Troisième championnat du monde et troisième titre individuel. Quel est votre sentiment sur cette nouvelle médaille d’or acquise à Budapest ? 

 

Je suis évidemment très content d’autant plus après la saison que nous venons encore de passer. Nous devions avoir des championnats d’Europe cette année et des championnats du monde l’année dernière et finalement ce sont ces derniers qui ont eu lieu à Budapest! De revenir sur un championnat international après deux ans nous faisait déjà vraiment plaisir. On travaille beaucoup pour participer à ce type de grosses échéances et cela a été très dur de rester à la maison l’année dernière sans pouvoir courir la moindre compétition ! Cette année, on a pu participer à deux CVIs mais nous sommes restés en France puisqu’ils étaient à Saumur et au Mans. Aller à Budapest était le vrai retour sur une grande piste et surtout à l’étranger depuis les championnats d’Europe en 2019. Alors en plus de tout cela, de gagner dès la première saison d’Estado c’est juste un rêve! 

Sur le CVI du Mans, vous preniez la troisième place après une compétition en « demi-teinte ». Qu’avez-vous changé en vue du départ pour les championnats du monde ?

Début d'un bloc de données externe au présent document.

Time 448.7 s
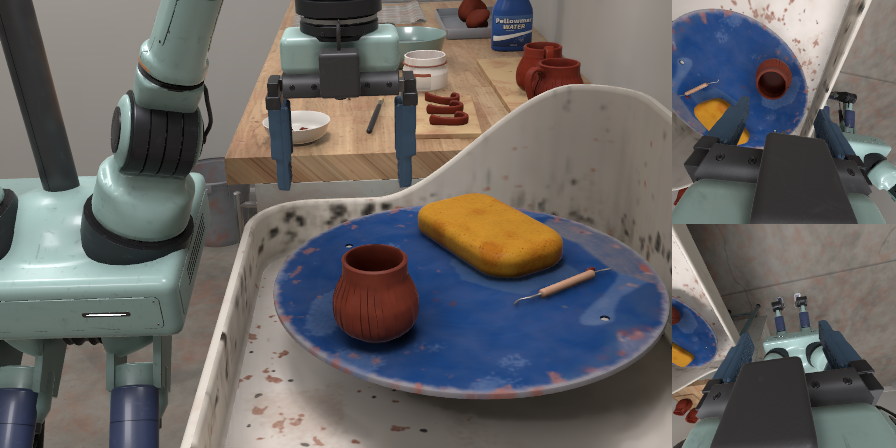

Déjà lors du CVI de Saumur nous avions eu quelques passages compliqués mais c’est tout à fait normal puisque le cheval a commencé les entrainements en voltige il y a à peine deux ans. Il n’avait pas vraiment fait de concours non plus donc il n’avait aucune expérience de terrain. De savoir que nous n’avions aucune possibilité de le mettre en conditions de préparation de concours l’année dernière a été une pression supplémentaire. Cette année, nous sommes arrivés à Budapest avec un cheval tout neuf ! Le gros travail qui a été effectué après Le Mans et notre contre-performance sur le programme technique, a été d’arriver à trouver une zone de confort pour Estado. C’est un cheval qui est froid dans sa tête, qui ne regarde pas ce qui se passe autour de lui, qui arrive à gérer pas mal de pression mais qui n’était pas encore prêt cette année à ce que nous le poussions dans ses limites en termes de capacités physiques et de concentration. Il fallait donc trouver une zone de confort pour lui quitte à ce qu’il prenne de moins bonnes notes, ce qui s’est d’ailleurs passé en début de compétition à Budapest.  

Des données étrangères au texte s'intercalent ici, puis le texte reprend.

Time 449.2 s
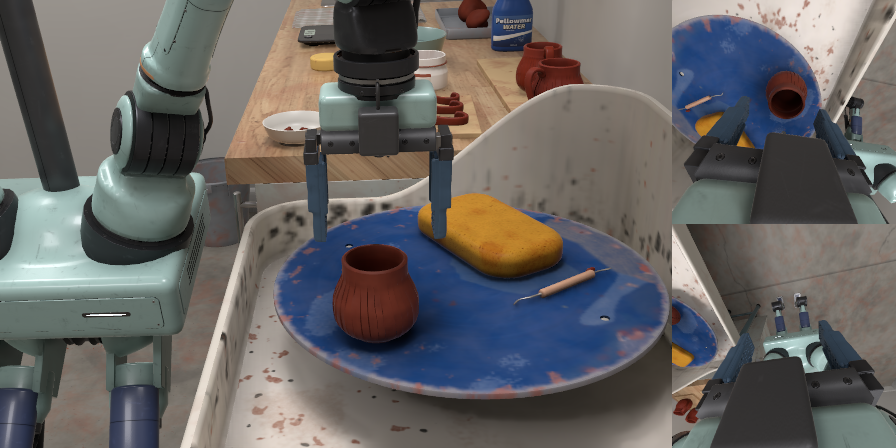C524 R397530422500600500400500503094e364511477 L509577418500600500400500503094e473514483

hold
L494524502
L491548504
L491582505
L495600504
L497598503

« ESTADO A FAIT UN SUPER CHAMPIONNAT »

Lambert Leclezio et son longeur Loïc Devedu lors de la remise des prix à Budapest

Etes-vous satisfait de vos prestations tout au long de ce championnat du monde que vous avez dominé avec une note générale de 8,989 ? 

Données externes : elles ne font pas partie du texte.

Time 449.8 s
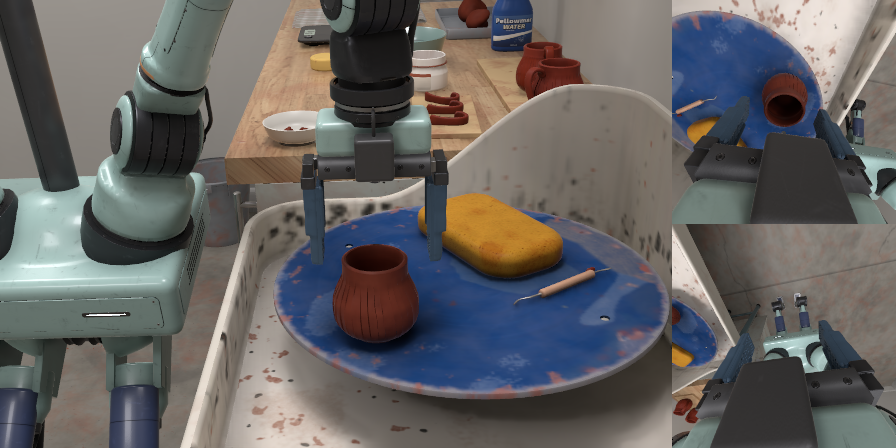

J’ai fait un bon programme imposé ce qui m’a permis de prendre de l’avance dès le début puis, sur mon premier Libre, j’ai préféré jouer la sécurité en retirant un flip transverse qui n’est de toute façon pas valorisé dans la notation des juges. J’ai pu ainsi laisser Estado dans son confort. Lors du premier Libre, nous étions assez proches dans le classement avec les trois suivants mais j’ai ensuite présenté le meilleur programme technique de ma carrière en finale. Cela a été ma grosse perf’ de la compétition avec des notes comprises entre 9,4 et 9,7, synonymes de record puisque personne n’avait dépassé la barre des 9 sur ce programme auparavant ! Cela a été possible car nous avons trouvé une détente qui convenait mieux au cheval ce qui a permis de le garder plus concentré. Cela a été payant d’autant que Loïc (Devedu, le longeur, NDLR) a su gérer les toutes petites variations de rythmes. Ce résultat nous a enlevé pas mal de pression avant le dernier Libre sur lequel nous avions décidé de vraiment profiter et de montrer notre programme en intégralité! Nous voulions finir en beauté et ce n’est pas tout à fait ce qu’il s’est passé. Estado était un peu fatigué à la détente, il est même repassé au trot et lorsqu’il est entré sur la piste il a freiné avant de repartir un peu vite. J’ai gardé un peu tout ça en tête et après une erreur en début de programme que j’ai dû camoufler, j’ai décidé de retirer à nouveau le fameux flip car je ne voulais pas prendre de risques. Nous sommes 3ièmes de ce Libre sans avoir vraiment pu montrer ce que l’on sait faire. C’est une petite frustration pour moi qui a vite été effacée car le cheval a fait un super championnat !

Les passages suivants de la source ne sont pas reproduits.